Subsistence and Commercial Activities. The major part of Sherpa production consists of field agriculture. Potatoes are the main staple, along with barley, some wheat varieties, and more recently maize in the lower-elevation villages. Rious garden vegetables are also grown, the most prominent being huge radishes the size of turnips (or larger) and cucumbers the size of watermelons. There is no mechanized farming; plowing is done with a single-bladed plow drawn by oxen. The other main component of the domestic economy is livestock herding for dairy products, especially butter and a form of yogurt. Butter is produced in surplus by some herders and is a major trade item. Imported tea, mixed with butter and salt, and chang, local beer made from maize or other grain, are drunk in great quantities. Rice and fruits are obtained from regional markets frequented by growers from lower-elevation regions. Sherpas, being Buddhists, do not slaughter animals and are not generally meat consumers, though they will eat meat slaughtered by non-Sherpas at the market or on special occasions.
Industrial Arts. The various crafts and industries necessary for Sherpa life are, at present, almost exclusively relegated to ethnic Nepalis of the artisan castes, including blacksmiths, goldsmiths, leather workers, and tailors. This pattern dates from the nineteenth century, when Nepali caste restrictions were accepted by the Sherpas as part of their incorporation into the expanding state.

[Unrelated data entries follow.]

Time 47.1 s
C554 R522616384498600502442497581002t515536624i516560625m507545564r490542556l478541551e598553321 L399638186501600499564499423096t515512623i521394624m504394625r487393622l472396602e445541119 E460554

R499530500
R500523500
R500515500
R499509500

Trade. Trade, including trans-Himalayan trade, has long been a leading Sherpa entrepreneurial activity and was the source of a number of very substantial fortunes. Sherpas like to make long trading expeditions, and men often go off on such journeys singly or in groups for many months, leaving both domestic chores and agricultural work in the hands of women. In recent times, merchants catering to the tourist trade have grown more numerous.

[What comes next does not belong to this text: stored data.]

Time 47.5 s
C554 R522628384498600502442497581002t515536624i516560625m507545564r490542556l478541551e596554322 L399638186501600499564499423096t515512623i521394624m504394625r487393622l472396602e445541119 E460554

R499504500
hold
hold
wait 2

Division of Labor. Trading and wage labor are predominantly male activities. Agricultural and pastoral labor is shared by both sexes, and often women do the major share while men trek. Plowing is the only productive activity assigned exclusively to men.
Land Tenure. Most land is individually owned and worked by households. Threshing is sometimes done communally by cooperating households. Sherpas will not in general do agricultural work for wages, preferring to work the tourist trade or in the cities. A few Sherpa families who made great fortunes in trade own large tracts of land worked by wage laborers and tenant farmers coming from non-Sherpa ethnic groups. In recent years a land reform program of the government of Nepal has attempted to address major inequities in landownership.